Words From a Traveler Amidst Corona Hysteria
It’s an odd time to be a traveler, especially one who does it for a living.
In normal circumstances, people often ask me what it’s like to travel so much. “What’s your favorite part? Does it ever get old? Do you love it as much as it looks on social media?” But these questions of wonder often morph into questions of concern.
“How do you manage being alone in other countries? Aren’t you terrified?” And sometimes just to make a point, I’ll ask “Terrified of what?”
They usually ask about things like, “Airplane crashes? Getting robbed? Diseases?” or my personal favorite, “Terrorist attacks?”
And in my response, I’ll usually ask the questioner a few questions as well.
“Well. Aren’t you terrified?” When they ask why, I respond with, “Of going to the movies? Or to a concert? Or to church? Or simply getting in your car and driving to work… where the possibly of getting in a car crash, being involved in a shooting, or contracting millions of germs are ever-present?”
I have adopted a mentality that fear is but a word we use to stop us from doing things. And while it is often useful, keeps us safer, or urges us to react when we absolutely need to react, it can also keep us dormant, uninvolved, or in constant states of worry. I decided a long time ago that the fear of death, uncomfort, or failure do not keep me from living, leaving my comfort zone, or striving for success.

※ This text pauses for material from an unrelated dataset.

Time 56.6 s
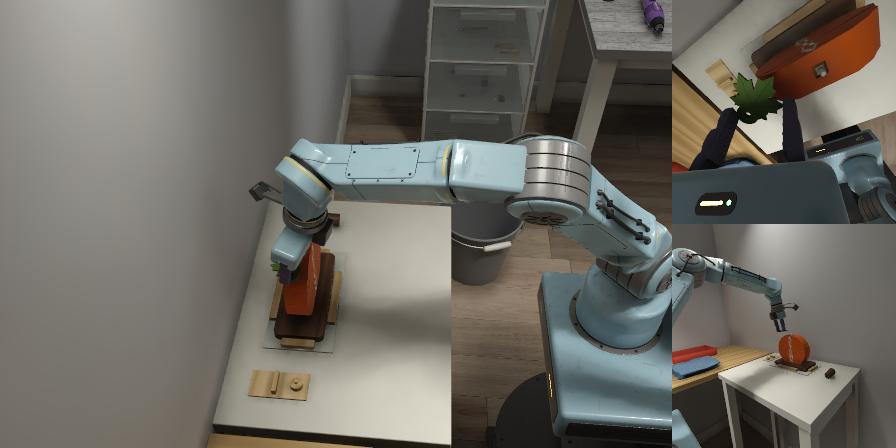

There is nothing to fear but fear itself. -FDR
But in the last few weeks, as mass hysteria concerning the coronavirus has swept the globe, other people’s fears have been slightly derailing me and perhaps even made me a little hypocritical.
I have been nervous about traveling, not necessarily of contracting the disease or any other for that matter, but of the consequences of my travel.
First, there is how people treat me in other countries because I’ve brought my germs there, or even more so, how people react to me at home in between trips. I have cleared the space around me over the last few weeks by simply sneezing. Yes, beware the traveler and his foreign germs.
Even though that might sound frivolous, I can see there is kind of justification to it. I’m a 20-something with a decent immune system. I could be carrying some pretty potent stuff for someone who isn’t that lucky.
I’ve also been nervous of having to come home early, getting detained at airports, or my biggest concern, being told I cannot travel for a long time, which not only affects my job, but my happiness. Traveling is the thing I love most. This fear has been amplified over the last few days as I have heard of travel bans and the decisions for my office to work from home.
While in India about four weeks ago, the main airport was something out of a movie. Over 75% of the people (travelers and workers alike) were wearing masks. At boarder control, the officers would examine everyone’s documents, stamp the page, return the passport, and then immediately use hand sanitizer. Every. Single. Time.
In Africa two weeks ago, at one of the airports, an officer had to watch each of the plane’s passengers thoroughly use sanitizer on their hands and arms before they were permitted to enter the building.
I have seen several friends in my field post that they, too, have had to cancel travel plans, while also knowing that my office has canceled a few trips as well.
I get messages and comments daily from family, friends, coworkers, and random people about my health, which is comforting that people care about me, but unnerving that this virus has caused such a cloud of concern.
I have been slightly giving into fear, which in this case, is a little necessary. I take double the vitamins I normally take. I do immunity shots of juice elixirs. I wash my hands a little longer than usual. I use hand sanitizer obsessively. I wipe down things around me often, including everything I touch on an airplane. I’m annoying myself with how cautious I’m being actually, but it gives me comfort that I’m still traveling, yet doing everything I can to prevent illness.
Although I have concerns, and I will not be traveling in major capacities for a while (I was supposed to go to China in May, but that’s obviously not happening), I am once again not letting my fear control me. I refuse to believe that we should stop being around anyone. I don’t think we should give in to the mass hysteria of hoarding cleaning supplies or toilet paper as I have heard many are doing. As always, I absolutely think we should not treat people differently because they are from or have been to a place different than our own. Above all, I think we should not let fear keep us from living our lives; I am proud to currently be writing this in Ecuador.
As one of my favorite books, The Hunger Games, says, hope is the only thing stronger than fear. I hope you’re staying healthy—that you are washing your hands often and that you do your best to prevent contamination. I hope that if you do feel sick, you stay home to avoid the spread of germs. But I hope that you’re sensible—that you don’t completely avoid living. I hope you do not succumb to a disease that plagues us all from time to time: fear.